54 - Is in charge for adding and removing nodes dynamically from the net.
55 - Relocates keys on nodes additions / removal.
56 - Signal a configuration change to Proxy nodes.
57
58More details on hashing slots
59============================
60
61The Configuration node holds 1024 keys in the following form:
62
63 hashingslot:0
64 hashingslot:1
65 ...
66 hashingslot:1023
67
68Every hashing slot is actually a Redis list, containing a single or more ip:port pairs. For instance:
69
70 hashingslot:10 => 192.168.1.19:6379, 192.168.1.200:6379
71
72This mean that keys hashing to slot 10 will be saved in the two Data nodes 192.168.1.19:6379 and 192.168.1.200:6379.
73
74When a client performs a read operation (via a proxy node), the proxy will contact a random Data node among the data nodes in charge for the given slot.
75
76For instance a client can ask for the following operation to a given Proxy node:
77
78 GET mykey
79
80"mykey" hashes to (for instance) slot 10, so the Proxy will forward the request to either Data node 192.168.1.19:6379 or 192.168.1.200:6379, and then forward back the reply to the client.
81
82When a write operation is performed, it is forwarded to both the Data nodes in the example (and in general to all the data nodes).
83
84Adding or removing a node
85=========================
86
87When a Data node is added to the cluster, it is added via an LPUSH operation into a Redis list representing a queue of Data nodes that are ready to enter the cluster. This list is hold by the Configuration node of course, and can be added manually or via a configuration utility.
88
89 LPUSH newnodes 192.168.1.55:6379
90
91The Handling node will check from time to time for this new elements in the "newode" list. If there are new nodes pending to enter the cluster, they are processed one after the other in this way:
92
93For instance let's assume there are already two Data nodes in the cluster:
94
95 192.168.1.1:6379
96 192.168.1.2:6379
97
98We add a new node 192.168.1.3:6379 via the LPUSH operation.
99
100We can imagine that the 1024 hash slots are assigned equally among the two inital nodes.

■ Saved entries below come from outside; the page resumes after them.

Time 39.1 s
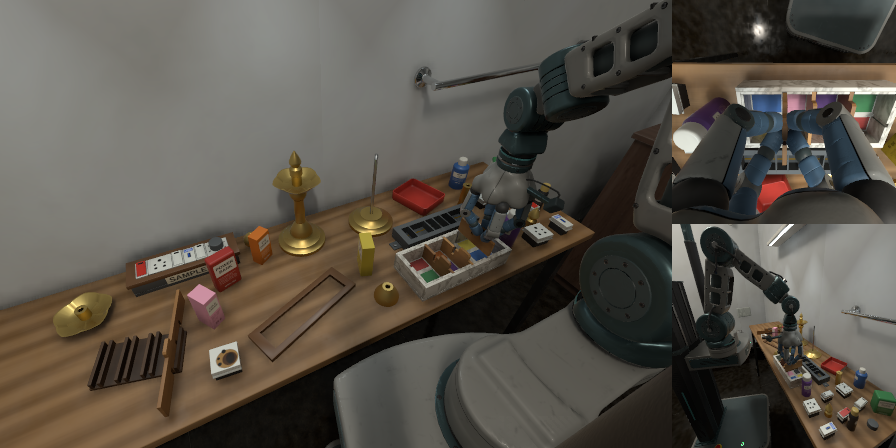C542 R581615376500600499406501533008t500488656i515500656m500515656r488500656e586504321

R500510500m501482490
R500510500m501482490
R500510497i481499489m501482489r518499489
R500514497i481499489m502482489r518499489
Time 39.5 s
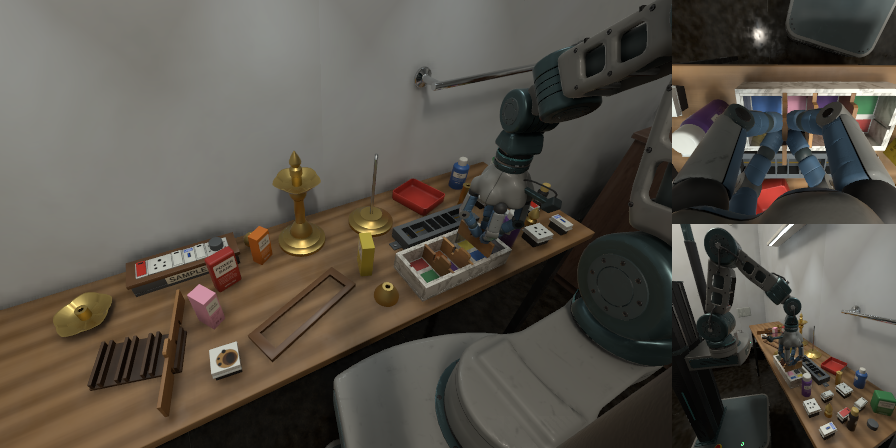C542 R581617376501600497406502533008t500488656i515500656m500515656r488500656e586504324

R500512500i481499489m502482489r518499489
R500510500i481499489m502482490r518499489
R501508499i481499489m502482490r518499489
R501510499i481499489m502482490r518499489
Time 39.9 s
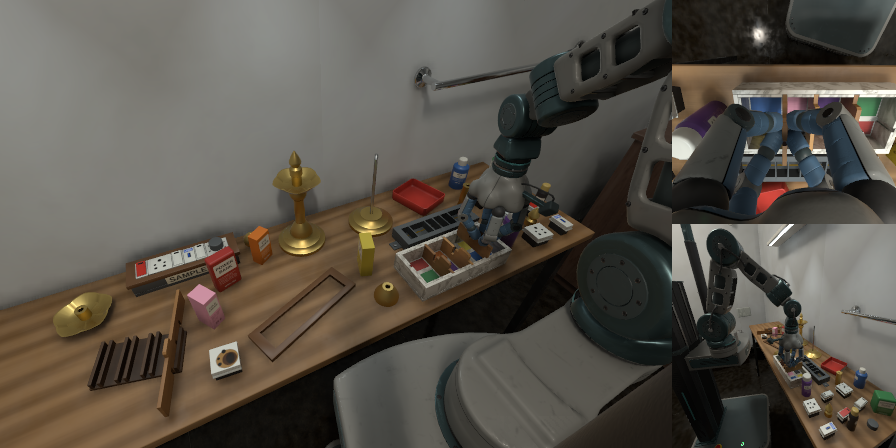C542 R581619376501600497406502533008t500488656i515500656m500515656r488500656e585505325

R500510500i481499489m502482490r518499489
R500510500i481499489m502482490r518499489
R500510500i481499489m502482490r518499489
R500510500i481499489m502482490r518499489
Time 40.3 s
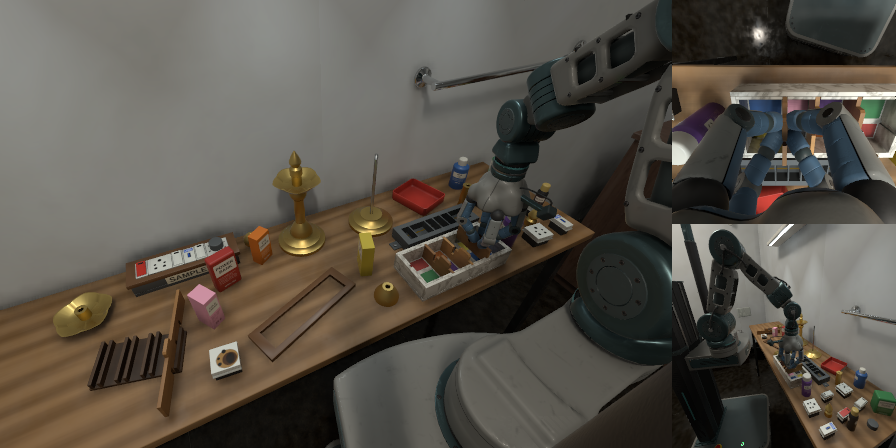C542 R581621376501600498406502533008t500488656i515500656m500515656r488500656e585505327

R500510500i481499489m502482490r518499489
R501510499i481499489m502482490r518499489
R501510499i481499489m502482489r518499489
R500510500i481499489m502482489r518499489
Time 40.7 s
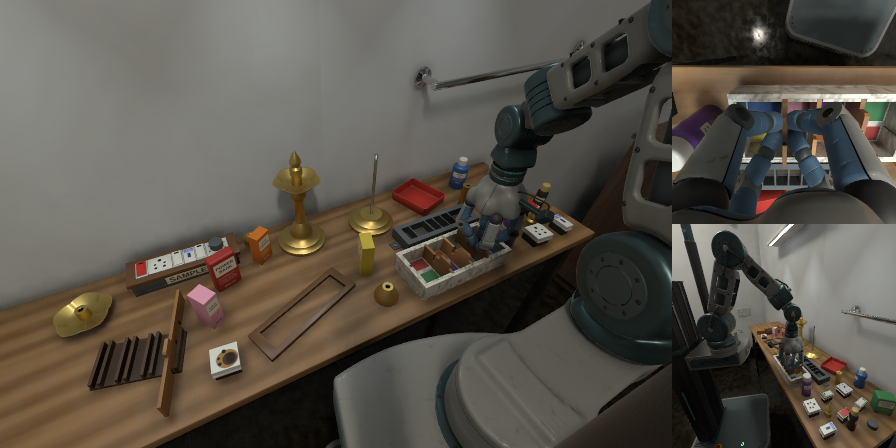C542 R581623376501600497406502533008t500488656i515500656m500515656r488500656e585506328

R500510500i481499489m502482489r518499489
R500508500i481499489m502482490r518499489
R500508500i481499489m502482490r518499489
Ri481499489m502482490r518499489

In order to add the new (third) node what we have to do is to move incrementally 341 slots form the two old servers to the new one.
101
102For now we can think that every hash slot is only stored in a single server, to generalize the idea later.
103
104In order to simplify the implementation every slot can be moved from one Data node to another one in a blocking way, that is, read operations will continue to all the 1024 slots, but a single slot at a time will delay write operations until the moving from one Data node to another is completed.
105
106In order to do so the Handler node, before to move a given node, marks it as "write-locked" in the Configuration server, than asks all the Proxy nodes to refresh the configuration.
107
108Then the slot is moved (1/1024 of all the keys). The Configuration server is modified to reflect the new hashing slots configuration, the slot is unlocked, the Proxy nodes notified.
109
110Implementation details
111======================
112
113Every Proxy node should take persistent connections to all the Data nodes.
114
115To run the Handling node and the Configuration node in the same physical computer is probably a good idea.